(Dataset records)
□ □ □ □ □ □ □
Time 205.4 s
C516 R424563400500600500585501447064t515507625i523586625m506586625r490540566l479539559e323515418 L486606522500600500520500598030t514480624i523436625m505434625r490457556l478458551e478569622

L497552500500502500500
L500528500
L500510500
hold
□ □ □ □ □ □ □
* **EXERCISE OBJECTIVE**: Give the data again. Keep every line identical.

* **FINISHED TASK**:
Time 205.4 s
C516 R424563400500600500585501447064t515507625i523586625m506586625r490540566l479539559e323515418 L486606522500600500520500598030t514480624i523436625m505434625r490457556l478458551e478569622

L497552500500502500500
L500528500
L500510500
hold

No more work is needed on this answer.